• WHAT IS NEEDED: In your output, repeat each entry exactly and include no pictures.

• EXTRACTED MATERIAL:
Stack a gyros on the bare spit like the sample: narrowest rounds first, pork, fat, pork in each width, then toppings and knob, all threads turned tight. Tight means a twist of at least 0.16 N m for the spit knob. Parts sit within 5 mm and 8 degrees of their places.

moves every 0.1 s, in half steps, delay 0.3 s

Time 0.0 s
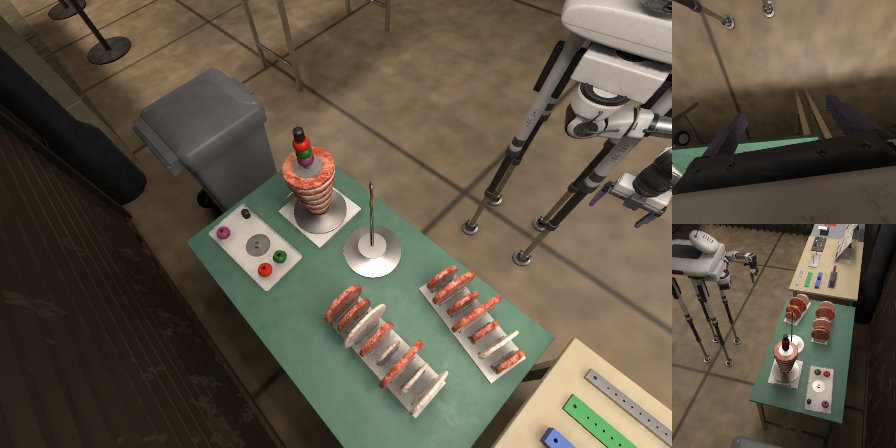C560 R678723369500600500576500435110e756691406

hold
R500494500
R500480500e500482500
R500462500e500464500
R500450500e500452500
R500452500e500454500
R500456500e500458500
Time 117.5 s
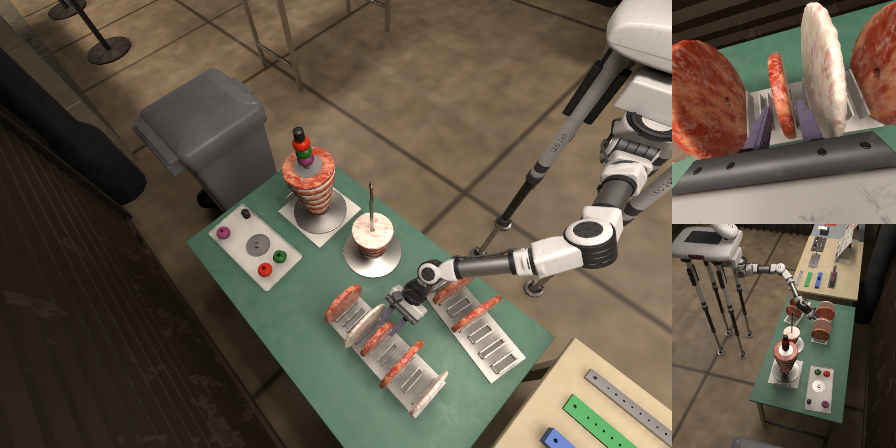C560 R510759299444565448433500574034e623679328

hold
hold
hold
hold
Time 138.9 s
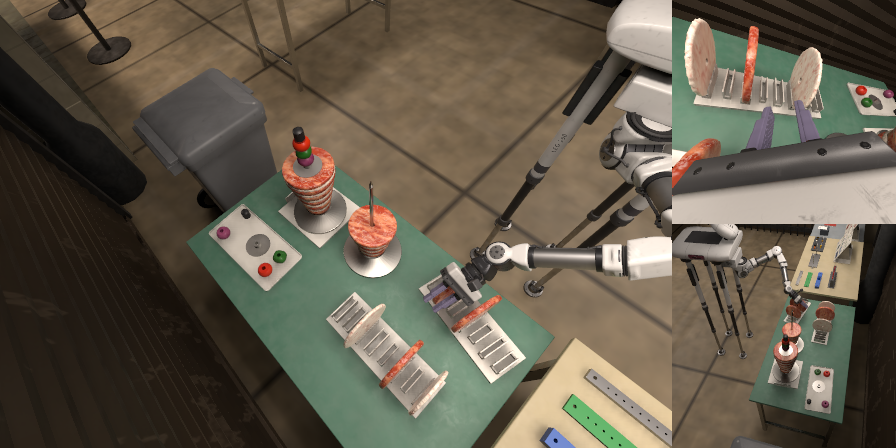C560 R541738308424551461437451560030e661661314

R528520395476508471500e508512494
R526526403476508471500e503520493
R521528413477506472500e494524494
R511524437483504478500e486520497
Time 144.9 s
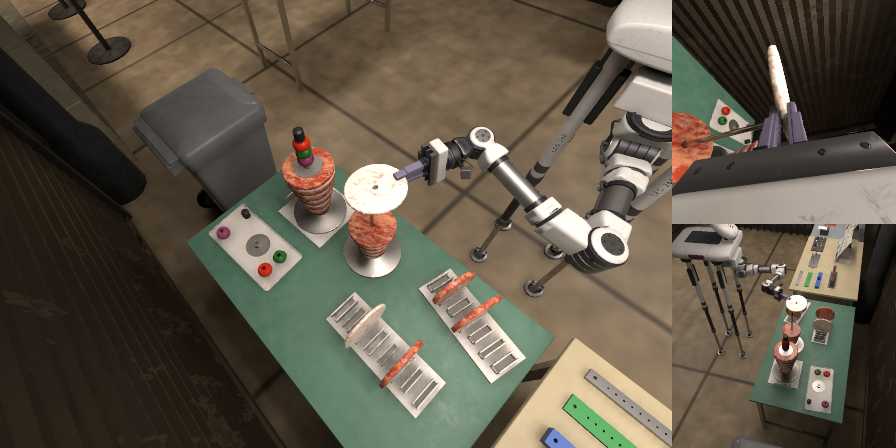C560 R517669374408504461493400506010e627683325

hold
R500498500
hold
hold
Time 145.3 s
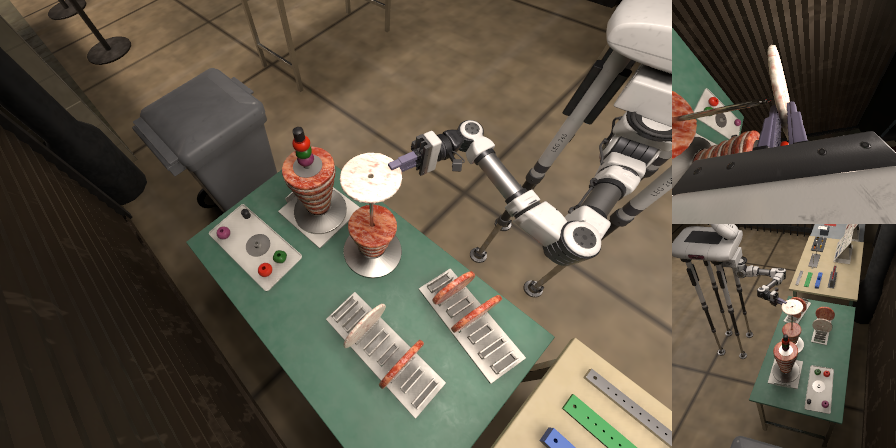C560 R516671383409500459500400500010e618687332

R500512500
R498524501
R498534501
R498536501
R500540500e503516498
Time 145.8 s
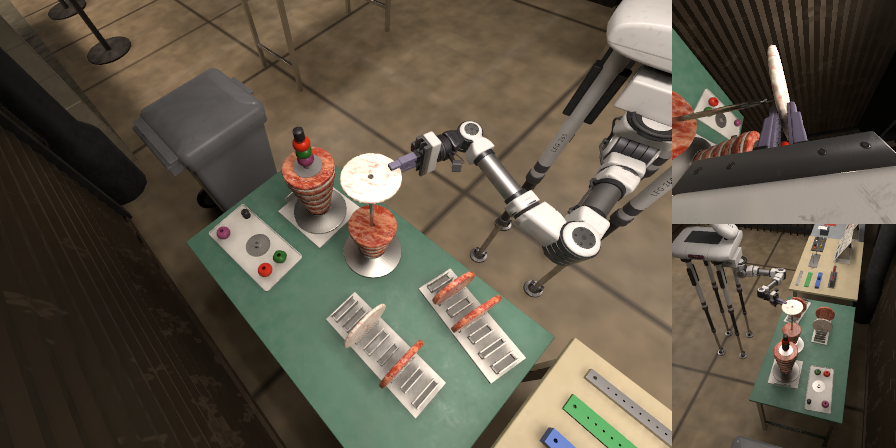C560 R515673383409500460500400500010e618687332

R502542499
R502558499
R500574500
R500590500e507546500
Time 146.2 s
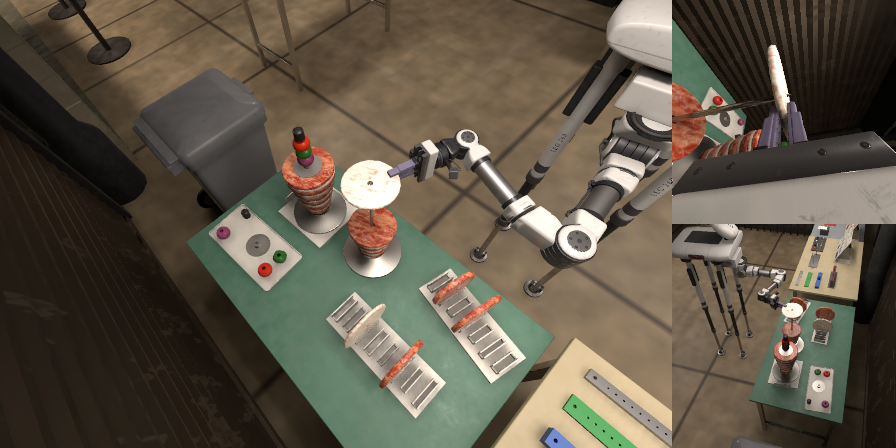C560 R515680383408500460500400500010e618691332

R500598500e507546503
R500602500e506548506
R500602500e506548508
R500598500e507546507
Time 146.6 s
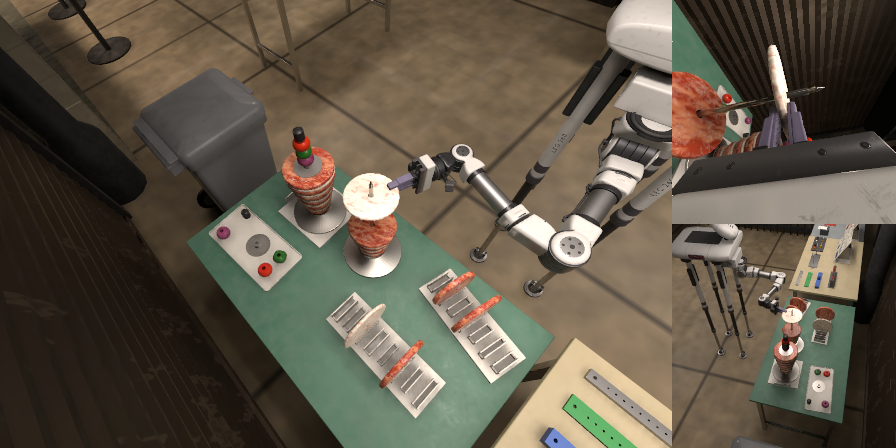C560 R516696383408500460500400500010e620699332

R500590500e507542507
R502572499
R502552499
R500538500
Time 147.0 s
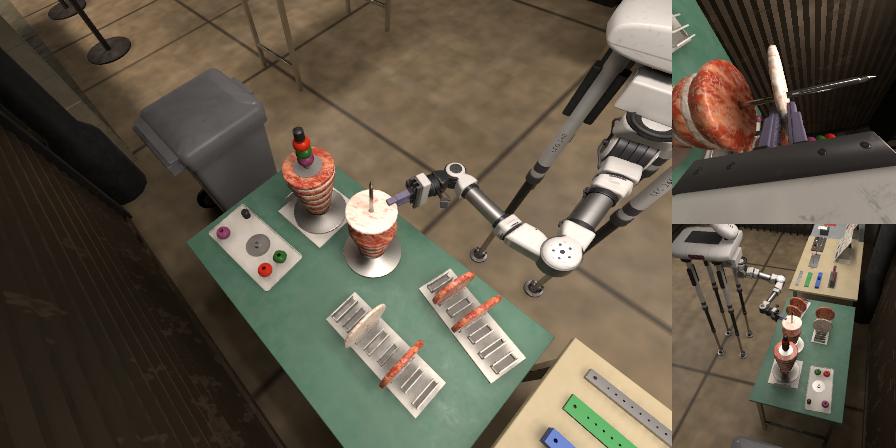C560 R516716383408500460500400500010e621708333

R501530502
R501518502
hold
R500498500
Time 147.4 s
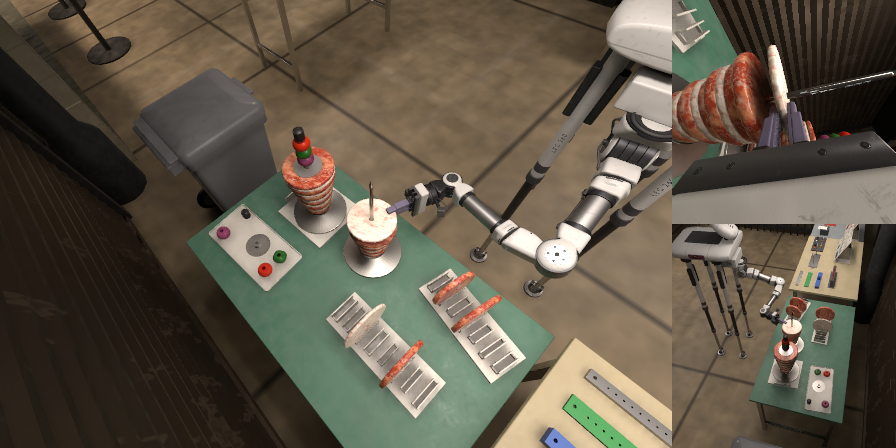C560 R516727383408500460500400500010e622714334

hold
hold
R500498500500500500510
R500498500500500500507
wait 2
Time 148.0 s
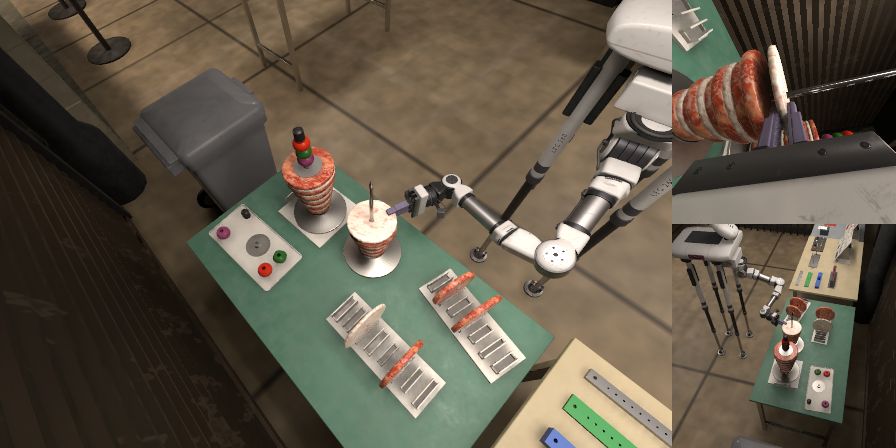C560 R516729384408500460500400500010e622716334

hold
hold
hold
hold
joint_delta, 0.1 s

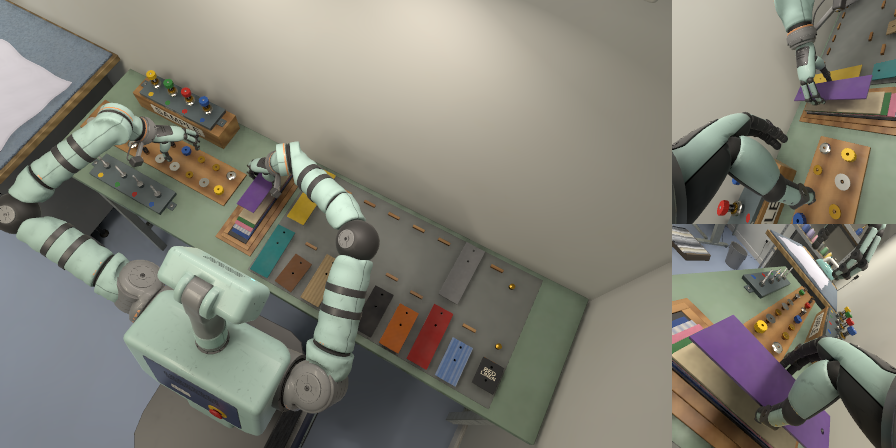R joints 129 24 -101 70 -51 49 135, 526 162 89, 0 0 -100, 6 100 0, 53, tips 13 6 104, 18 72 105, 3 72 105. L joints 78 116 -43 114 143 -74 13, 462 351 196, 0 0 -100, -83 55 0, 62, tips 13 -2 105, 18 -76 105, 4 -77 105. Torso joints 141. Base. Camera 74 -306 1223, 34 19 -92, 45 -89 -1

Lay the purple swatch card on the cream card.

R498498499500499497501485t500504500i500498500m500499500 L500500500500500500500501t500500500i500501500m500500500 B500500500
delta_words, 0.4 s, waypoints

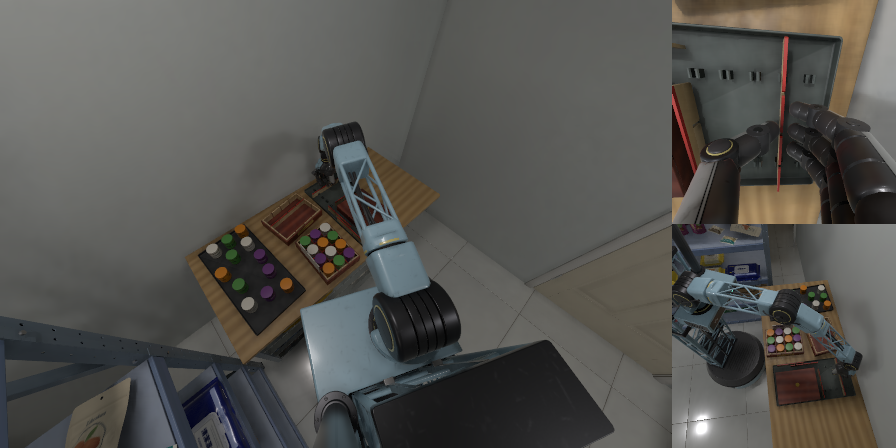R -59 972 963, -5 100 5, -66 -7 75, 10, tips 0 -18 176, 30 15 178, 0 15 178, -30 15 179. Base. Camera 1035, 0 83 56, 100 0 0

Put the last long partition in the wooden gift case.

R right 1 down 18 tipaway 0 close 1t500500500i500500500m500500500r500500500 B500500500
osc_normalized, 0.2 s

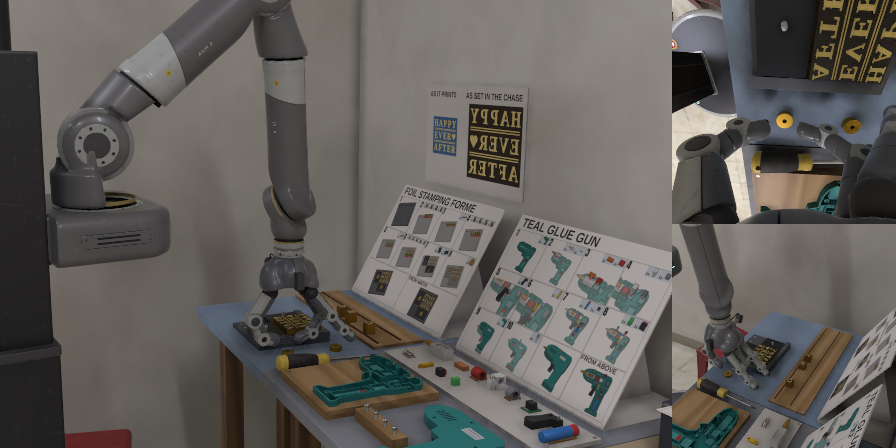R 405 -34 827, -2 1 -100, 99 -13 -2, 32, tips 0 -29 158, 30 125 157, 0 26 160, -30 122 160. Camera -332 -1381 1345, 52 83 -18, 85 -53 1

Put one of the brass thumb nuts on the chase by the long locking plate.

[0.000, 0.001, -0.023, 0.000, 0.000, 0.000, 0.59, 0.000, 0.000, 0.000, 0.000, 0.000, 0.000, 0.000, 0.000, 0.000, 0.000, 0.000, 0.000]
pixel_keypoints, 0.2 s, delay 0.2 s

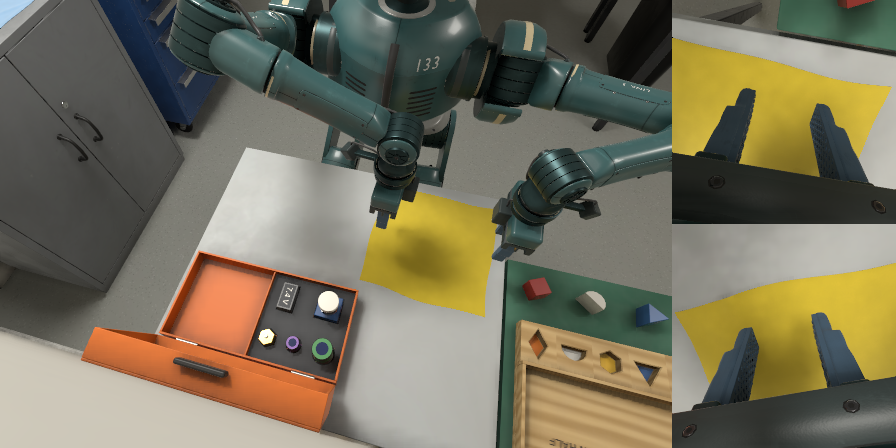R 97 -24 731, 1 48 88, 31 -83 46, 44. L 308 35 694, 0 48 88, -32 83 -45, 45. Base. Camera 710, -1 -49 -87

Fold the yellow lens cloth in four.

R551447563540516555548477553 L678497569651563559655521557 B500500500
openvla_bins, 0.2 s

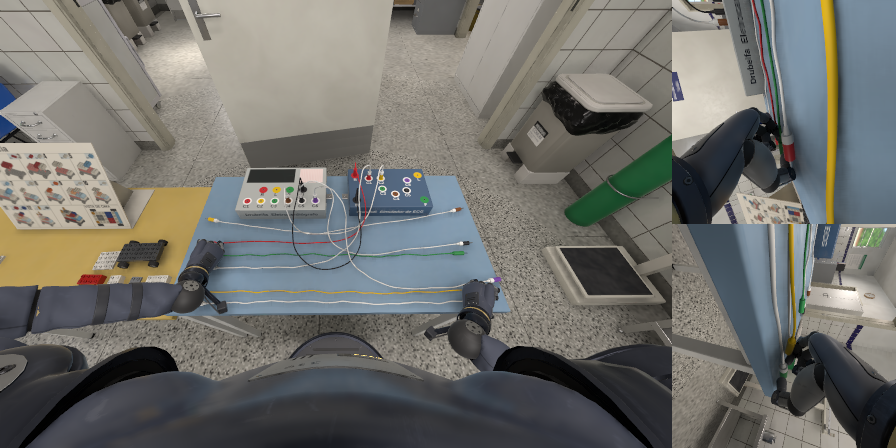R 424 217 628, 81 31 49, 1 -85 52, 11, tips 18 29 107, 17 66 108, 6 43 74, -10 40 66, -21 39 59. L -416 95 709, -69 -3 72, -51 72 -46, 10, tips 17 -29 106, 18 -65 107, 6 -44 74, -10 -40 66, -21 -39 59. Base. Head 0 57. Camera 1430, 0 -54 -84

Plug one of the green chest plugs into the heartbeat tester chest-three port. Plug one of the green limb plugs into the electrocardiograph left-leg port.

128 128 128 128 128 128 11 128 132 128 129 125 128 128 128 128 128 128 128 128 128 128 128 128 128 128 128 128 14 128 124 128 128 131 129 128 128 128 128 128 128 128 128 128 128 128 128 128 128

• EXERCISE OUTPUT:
Stack a gyros on the bare spit like the sample: narrowest rounds first, pork, fat, pork in each width, then toppings and knob, all threads turned tight. Tight means a twist of at least 0.16 N m for the spit knob. Parts sit within 5 mm and 8 degrees of their places.

moves every 0.1 s, in half steps, delay 0.3 s

Time 0.0 s
C560 R678723369500600500576500435110e756691406

hold
R500494500
R500480500e500482500
R500462500e500464500
R500450500e500452500
R500452500e500454500
R500456500e500458500
Time 117.5 s
C560 R510759299444565448433500574034e623679328

hold
hold
hold
hold
Time 138.9 s
C560 R541738308424551461437451560030e661661314

R528520395476508471500e508512494
R526526403476508471500e503520493
R521528413477506472500e494524494
R511524437483504478500e486520497
Time 144.9 s
C560 R517669374408504461493400506010e627683325

hold
R500498500
hold
hold
Time 145.3 s
C560 R516671383409500459500400500010e618687332

R500512500
R498524501
R498534501
R498536501
R500540500e503516498
Time 145.8 s
C560 R515673383409500460500400500010e618687332

R502542499
R502558499
R500574500
R500590500e507546500
Time 146.2 s
C560 R515680383408500460500400500010e618691332

R500598500e507546503
R500602500e506548506
R500602500e506548508
R500598500e507546507
Time 146.6 s
C560 R516696383408500460500400500010e620699332

R500590500e507542507
R502572499
R502552499
R500538500
Time 147.0 s
C560 R516716383408500460500400500010e621708333

R501530502
R501518502
hold
R500498500
Time 147.4 s
C560 R516727383408500460500400500010e622714334

hold
hold
R500498500500500500510
R500498500500500500507
wait 2
Time 148.0 s
C560 R516729384408500460500400500010e622716334

hold
hold
hold
hold
joint_delta, 0.1 s

R joints 129 24 -101 70 -51 49 135, 526 162 89, 0 0 -100, 6 100 0, 53, tips 13 6 104, 18 72 105, 3 72 105. L joints 78 116 -43 114 143 -74 13, 462 351 196, 0 0 -100, -83 55 0, 62, tips 13 -2 105, 18 -76 105, 4 -77 105. Torso joints 141. Base. Camera 74 -306 1223, 34 19 -92, 45 -89 -1

Lay the purple swatch card on the cream card.

R498498499500499497501485t500504500i500498500m500499500 L500500500500500500500501t500500500i500501500m500500500 B500500500
delta_words, 0.4 s, waypoints

R -59 972 963, -5 100 5, -66 -7 75, 10, tips 0 -18 176, 30 15 178, 0 15 178, -30 15 179. Base. Camera 1035, 0 83 56, 100 0 0

Put the last long partition in the wooden gift case.

R right 1 down 18 tipaway 0 close 1t500500500i500500500m500500500r500500500 B500500500
osc_normalized, 0.2 s

R 405 -34 827, -2 1 -100, 99 -13 -2, 32, tips 0 -29 158, 30 125 157, 0 26 160, -30 122 160. Camera -332 -1381 1345, 52 83 -18, 85 -53 1

Put one of the brass thumb nuts on the chase by the long locking plate.

[0.000, 0.001, -0.023, 0.000, 0.000, 0.000, 0.59, 0.000, 0.000, 0.000, 0.000, 0.000, 0.000, 0.000, 0.000, 0.000, 0.000, 0.000, 0.000]
pixel_keypoints, 0.2 s, delay 0.2 s

R 97 -24 731, 1 48 88, 31 -83 46, 44. L 308 35 694, 0 48 88, -32 83 -45, 45. Base. Camera 710, -1 -49 -87

Fold the yellow lens cloth in four.

R551447563540516555548477553 L678497569651563559655521557 B500500500
openvla_bins, 0.2 s

R 424 217 628, 81 31 49, 1 -85 52, 11, tips 18 29 107, 17 66 108, 6 43 74, -10 40 66, -21 39 59. L -416 95 709, -69 -3 72, -51 72 -46, 10, tips 17 -29 106, 18 -65 107, 6 -44 74, -10 -40 66, -21 -39 59. Base. Head 0 57. Camera 1430, 0 -54 -84

Plug one of the green chest plugs into the heartbeat tester chest-three port. Plug one of the green limb plugs into the electrocardiograph left-leg port.

128 128 128 128 128 128 11 128 132 128 129 125 128 128 128 128 128 128 128 128 128 128 128 128 128 128 128 128 14 128 124 128 128 131 129 128 128 128 128 128 128 128 128 128 128 128 128 128 128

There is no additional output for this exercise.